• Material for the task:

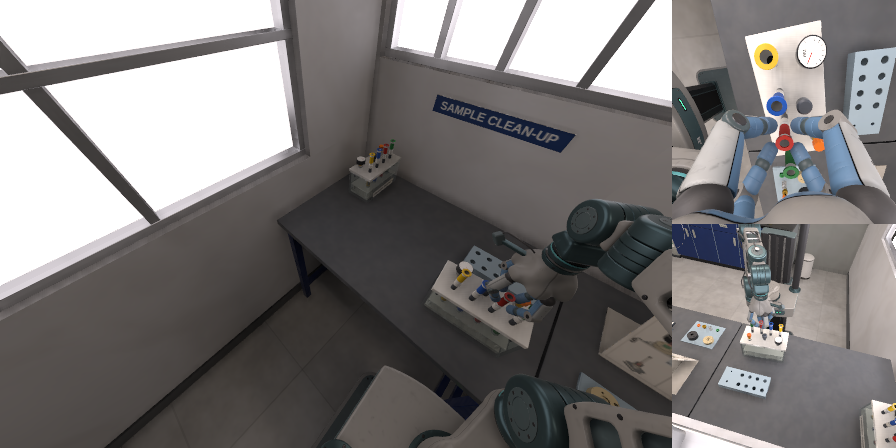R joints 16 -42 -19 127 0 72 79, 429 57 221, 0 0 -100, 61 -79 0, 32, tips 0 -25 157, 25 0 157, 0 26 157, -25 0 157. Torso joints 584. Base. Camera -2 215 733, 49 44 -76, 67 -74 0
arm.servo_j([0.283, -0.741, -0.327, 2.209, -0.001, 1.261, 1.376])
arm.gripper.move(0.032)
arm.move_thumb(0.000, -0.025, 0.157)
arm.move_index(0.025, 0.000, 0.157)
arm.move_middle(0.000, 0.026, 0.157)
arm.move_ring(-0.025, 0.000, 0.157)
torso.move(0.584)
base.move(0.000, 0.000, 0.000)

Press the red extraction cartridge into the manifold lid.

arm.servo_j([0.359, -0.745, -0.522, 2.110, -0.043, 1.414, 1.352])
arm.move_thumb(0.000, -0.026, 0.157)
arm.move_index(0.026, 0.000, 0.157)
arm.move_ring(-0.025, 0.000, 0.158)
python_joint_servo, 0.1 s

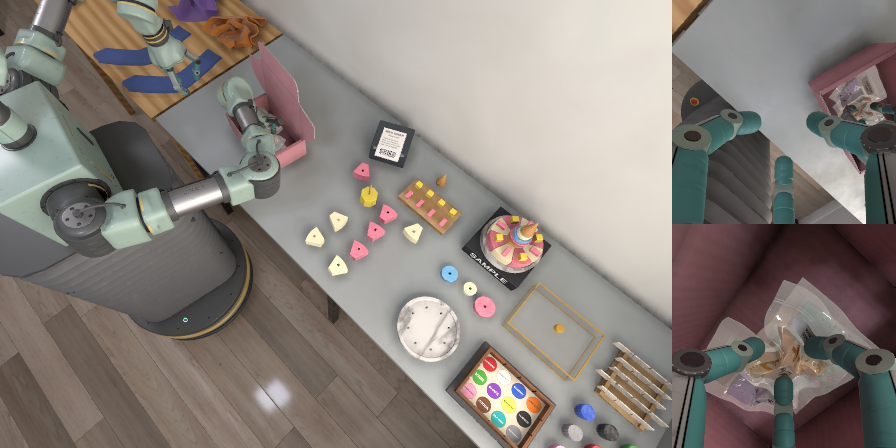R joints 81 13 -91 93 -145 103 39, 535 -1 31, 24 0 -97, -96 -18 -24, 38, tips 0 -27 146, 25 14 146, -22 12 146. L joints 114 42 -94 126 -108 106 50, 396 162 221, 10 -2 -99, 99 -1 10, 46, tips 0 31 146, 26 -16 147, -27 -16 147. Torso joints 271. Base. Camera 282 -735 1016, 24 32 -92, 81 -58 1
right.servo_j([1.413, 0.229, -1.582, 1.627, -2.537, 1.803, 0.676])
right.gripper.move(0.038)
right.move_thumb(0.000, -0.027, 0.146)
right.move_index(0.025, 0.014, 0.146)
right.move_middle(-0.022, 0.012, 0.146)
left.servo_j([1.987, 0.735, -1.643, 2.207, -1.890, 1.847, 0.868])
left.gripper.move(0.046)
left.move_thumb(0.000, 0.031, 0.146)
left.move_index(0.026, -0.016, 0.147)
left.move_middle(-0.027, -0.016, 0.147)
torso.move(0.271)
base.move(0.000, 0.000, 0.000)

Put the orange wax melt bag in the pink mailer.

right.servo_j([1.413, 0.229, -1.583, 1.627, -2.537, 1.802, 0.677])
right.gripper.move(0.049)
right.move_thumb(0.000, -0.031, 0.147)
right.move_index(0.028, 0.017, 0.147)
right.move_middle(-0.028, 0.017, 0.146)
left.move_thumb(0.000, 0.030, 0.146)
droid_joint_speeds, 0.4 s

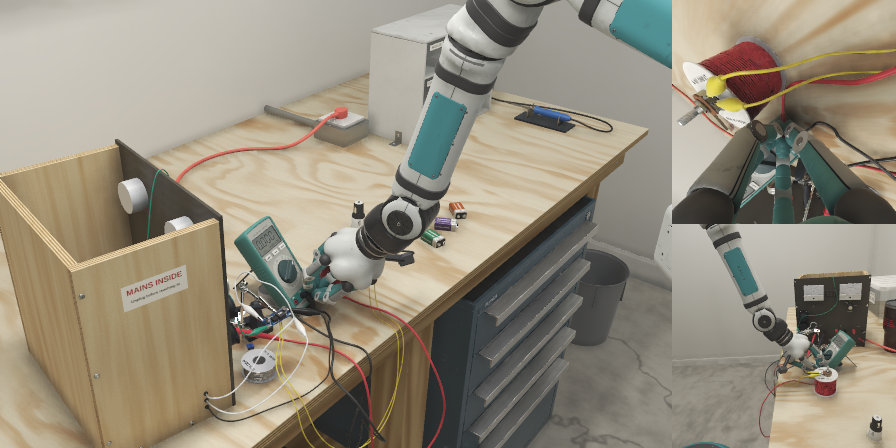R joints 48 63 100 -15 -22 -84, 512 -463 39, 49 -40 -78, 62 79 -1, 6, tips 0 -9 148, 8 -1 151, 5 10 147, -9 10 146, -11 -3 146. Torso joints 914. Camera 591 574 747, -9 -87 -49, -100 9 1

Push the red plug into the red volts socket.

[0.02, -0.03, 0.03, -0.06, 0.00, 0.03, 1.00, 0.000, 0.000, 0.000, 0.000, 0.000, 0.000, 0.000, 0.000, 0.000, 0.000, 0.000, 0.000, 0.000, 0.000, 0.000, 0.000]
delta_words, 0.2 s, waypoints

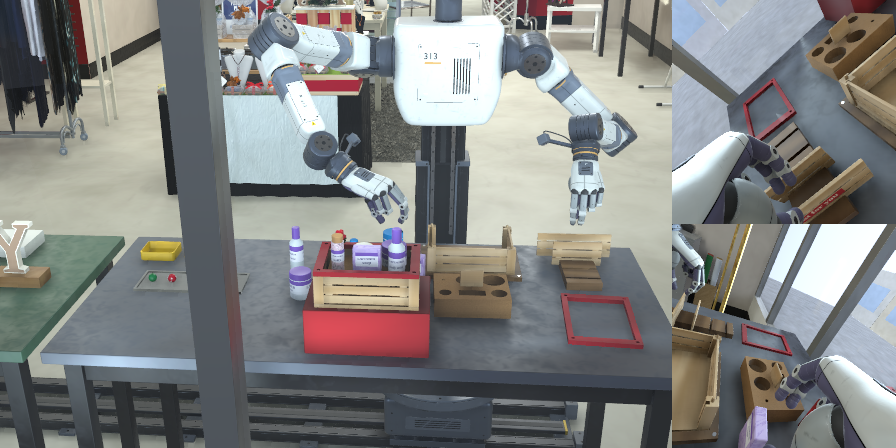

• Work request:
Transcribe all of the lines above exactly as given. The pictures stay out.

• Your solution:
R joints 16 -42 -19 127 0 72 79, 429 57 221, 0 0 -100, 61 -79 0, 32, tips 0 -25 157, 25 0 157, 0 26 157, -25 0 157. Torso joints 584. Base. Camera -2 215 733, 49 44 -76, 67 -74 0
arm.servo_j([0.283, -0.741, -0.327, 2.209, -0.001, 1.261, 1.376])
arm.gripper.move(0.032)
arm.move_thumb(0.000, -0.025, 0.157)
arm.move_index(0.025, 0.000, 0.157)
arm.move_middle(0.000, 0.026, 0.157)
arm.move_ring(-0.025, 0.000, 0.157)
torso.move(0.584)
base.move(0.000, 0.000, 0.000)

Press the red extraction cartridge into the manifold lid.

arm.servo_j([0.359, -0.745, -0.522, 2.110, -0.043, 1.414, 1.352])
arm.move_thumb(0.000, -0.026, 0.157)
arm.move_index(0.026, 0.000, 0.157)
arm.move_ring(-0.025, 0.000, 0.158)
python_joint_servo, 0.1 s

R joints 81 13 -91 93 -145 103 39, 535 -1 31, 24 0 -97, -96 -18 -24, 38, tips 0 -27 146, 25 14 146, -22 12 146. L joints 114 42 -94 126 -108 106 50, 396 162 221, 10 -2 -99, 99 -1 10, 46, tips 0 31 146, 26 -16 147, -27 -16 147. Torso joints 271. Base. Camera 282 -735 1016, 24 32 -92, 81 -58 1
right.servo_j([1.413, 0.229, -1.582, 1.627, -2.537, 1.803, 0.676])
right.gripper.move(0.038)
right.move_thumb(0.000, -0.027, 0.146)
right.move_index(0.025, 0.014, 0.146)
right.move_middle(-0.022, 0.012, 0.146)
left.servo_j([1.987, 0.735, -1.643, 2.207, -1.890, 1.847, 0.868])
left.gripper.move(0.046)
left.move_thumb(0.000, 0.031, 0.146)
left.move_index(0.026, -0.016, 0.147)
left.move_middle(-0.027, -0.016, 0.147)
torso.move(0.271)
base.move(0.000, 0.000, 0.000)

Put the orange wax melt bag in the pink mailer.

right.servo_j([1.413, 0.229, -1.583, 1.627, -2.537, 1.802, 0.677])
right.gripper.move(0.049)
right.move_thumb(0.000, -0.031, 0.147)
right.move_index(0.028, 0.017, 0.147)
right.move_middle(-0.028, 0.017, 0.146)
left.move_thumb(0.000, 0.030, 0.146)
droid_joint_speeds, 0.4 s

R joints 48 63 100 -15 -22 -84, 512 -463 39, 49 -40 -78, 62 79 -1, 6, tips 0 -9 148, 8 -1 151, 5 10 147, -9 10 146, -11 -3 146. Torso joints 914. Camera 591 574 747, -9 -87 -49, -100 9 1

Push the red plug into the red volts socket.

[0.02, -0.03, 0.03, -0.06, 0.00, 0.03, 1.00, 0.000, 0.000, 0.000, 0.000, 0.000, 0.000, 0.000, 0.000, 0.000, 0.000, 0.000, 0.000, 0.000, 0.000, 0.000, 0.000]
delta_words, 0.2 s, waypoints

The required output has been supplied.